EFFECT OF LJP 394 OR HIGH DOSE CORTICOSTEROIDS AND CYCLOPHOSPHAMIDE ON ANTI-dsDNA ANTIBODIES IN SLE PATIENTS

MD Linnik1, RG Bagin1, V Strand2 and LJP 394-90-05 Investigator Consortium. 1, San Diego, CA; and 2, Palo Alto, CA

Introduction: LJP 394 is a novel B cell toleragen that has been shown to specifically reduce anti-dsDNA B cells in animals and circulating anti-dsDNA antibodies in SLE patients in 6 clinical trials. A double-blind, placebo-controlled trial (90-05 trial) showed that LJP 394 reduced time to renal flare and time to treatment with high dose corticosteroids and/or cyclophosphamide (HDCC) in patients with anti-dsDNA antibodies that have high-affinity binding to the LJP 394 dsDNA epitope.

Objective: To compare the effect of LJP 394 or HDCC administration in decreasing circulating anti-dsDNA antibodies in patients with a history of SLE renal disease.

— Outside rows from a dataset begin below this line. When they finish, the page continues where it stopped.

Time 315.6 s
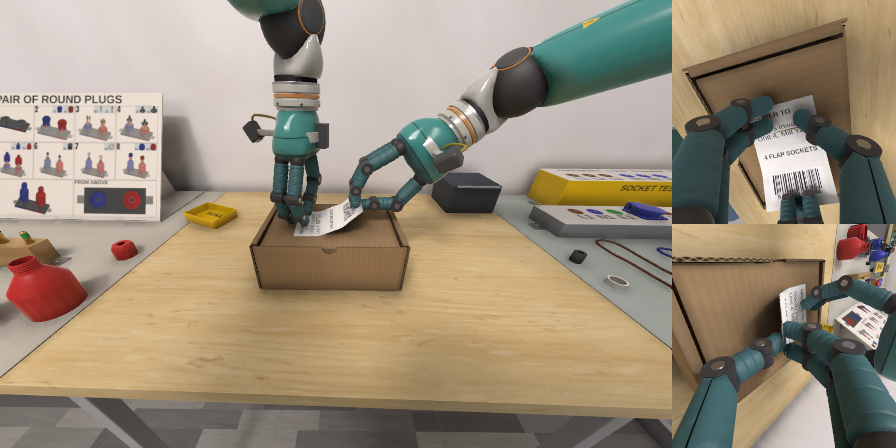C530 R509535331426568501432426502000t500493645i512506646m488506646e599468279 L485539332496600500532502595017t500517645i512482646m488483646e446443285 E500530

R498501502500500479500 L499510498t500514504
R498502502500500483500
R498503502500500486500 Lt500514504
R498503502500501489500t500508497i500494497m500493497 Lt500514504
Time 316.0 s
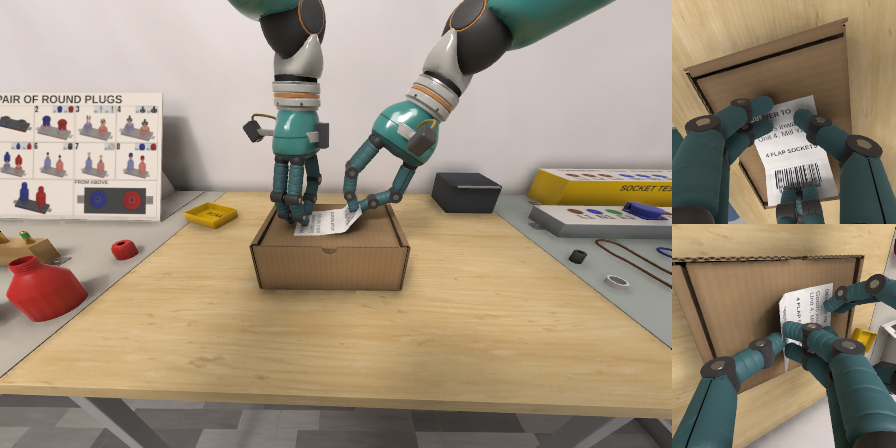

Methods: In the 90-05 trial, 230 SLE patients with a history of renal disease and anti-dsDNA antibodies > 15 IU/ml by Farr assay were randomized to receive weekly infusions of 100 mg LJP 394 or placebo for 16 weeks, followed by intermittent dosing with 50 mg LJP 394 or PBO for 60 weeks. HDCC was administered at the investigator's discretion and 1st exposure in a patient was defined as any exposure to cyclophosphamide or systemic prednisone (or prednisone equivalent) when increased > 15 mg per day over baseline to > 20 mg per day for more than 2 days, or when the daily predisone dose exceeded 200 mg.

Results: LJP 394 reduced anti-dsDNA levels from 100 + 15 IU/ml at baseline to 68 + 12 IU/ml (25 + 3% reduction) after 4 weekly treatments. In patients receiving placebo, levels increased from 106 + 16 IU/ml at baseline to 118 + 19 IU/ml (11 + 5% increase) at 4 weeks, representing a difference in anti-dsDNA of 36% between LJP 394 and placebo. Sixty two patients required HDCC (23 LJP 394 and 39 placebo) and 58/62 had at least one anti-dsDNA determination after the initial dose of HDCC. Mean and median dose of prednisone in the HDCC group were 151 + 42 mg/day and 50 mg/day, respectively. Mean anti-dsDNA levels prior to receiving HDCC were 163 + 47 IU/ml and 178 + 43 IU/ml in LJP 394 and placebo groups, respectively. The lowest anti-dsDNA levels within 4 weeks of HDCC treatment were 76 + 33 and 116 + 25 IU/ml for LJP 394 and placebo, respectively, representing decreases of 38 + 9% and 23 + 5% for LJP 394 and placebo, respectively.

Conclusion: Weekly treatment with 100 mg LJP 394 effectively reduces anti-dsDNA antibody levels with no other known effects on the immune system. The magnitude of this reduction was similar to that observed within one month following treatment with high dose corticosteroids and/or cyclophosphamide.

Presented at
The 65th Annual Scientific Meeting of the American College of Rheumatology
San Francisco, CA., Nov. 11-15, 2001.